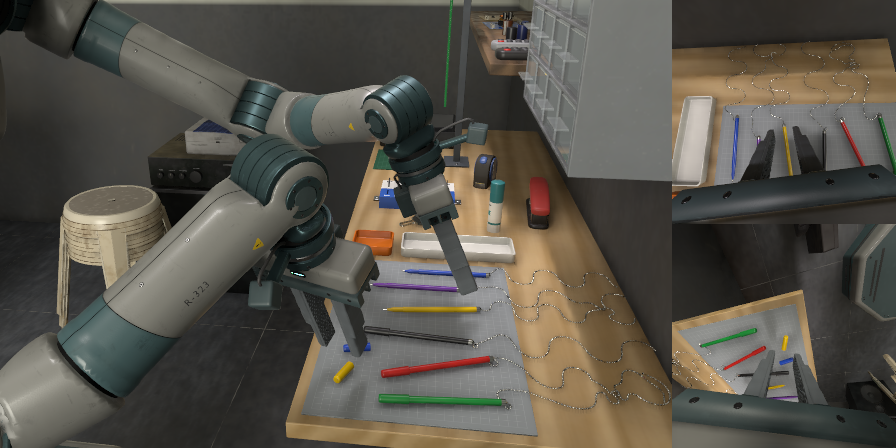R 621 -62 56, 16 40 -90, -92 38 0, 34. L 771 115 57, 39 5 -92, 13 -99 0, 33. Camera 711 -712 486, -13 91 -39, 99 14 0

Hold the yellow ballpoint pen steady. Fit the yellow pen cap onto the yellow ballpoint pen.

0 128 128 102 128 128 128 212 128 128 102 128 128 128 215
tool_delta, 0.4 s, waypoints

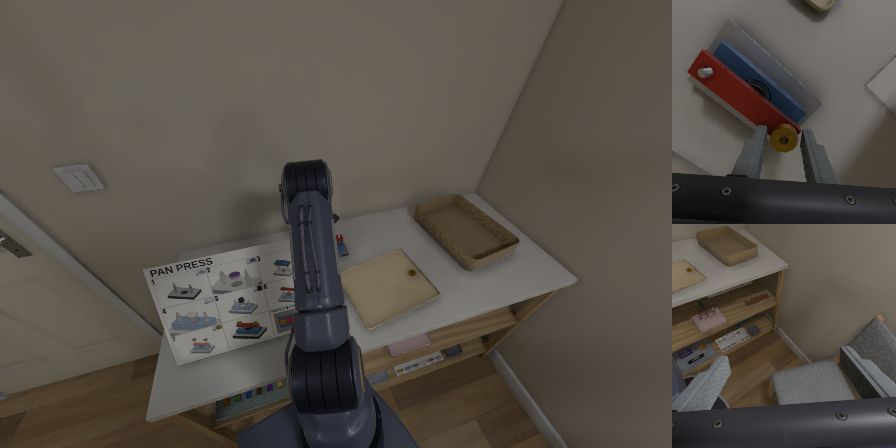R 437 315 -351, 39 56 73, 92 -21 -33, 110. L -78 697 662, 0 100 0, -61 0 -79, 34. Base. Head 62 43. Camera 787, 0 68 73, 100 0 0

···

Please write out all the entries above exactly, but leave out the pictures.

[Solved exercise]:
R 621 -62 56, 16 40 -90, -92 38 0, 34. L 771 115 57, 39 5 -92, 13 -99 0, 33. Camera 711 -712 486, -13 91 -39, 99 14 0

Hold the yellow ballpoint pen steady. Fit the yellow pen cap onto the yellow ballpoint pen.

0 128 128 102 128 128 128 212 128 128 102 128 128 128 215
tool_delta, 0.4 s, waypoints

R 437 315 -351, 39 56 73, 92 -21 -33, 110. L -78 697 662, 0 100 0, -61 0 -79, 34. Base. Head 62 43. Camera 787, 0 68 73, 100 0 0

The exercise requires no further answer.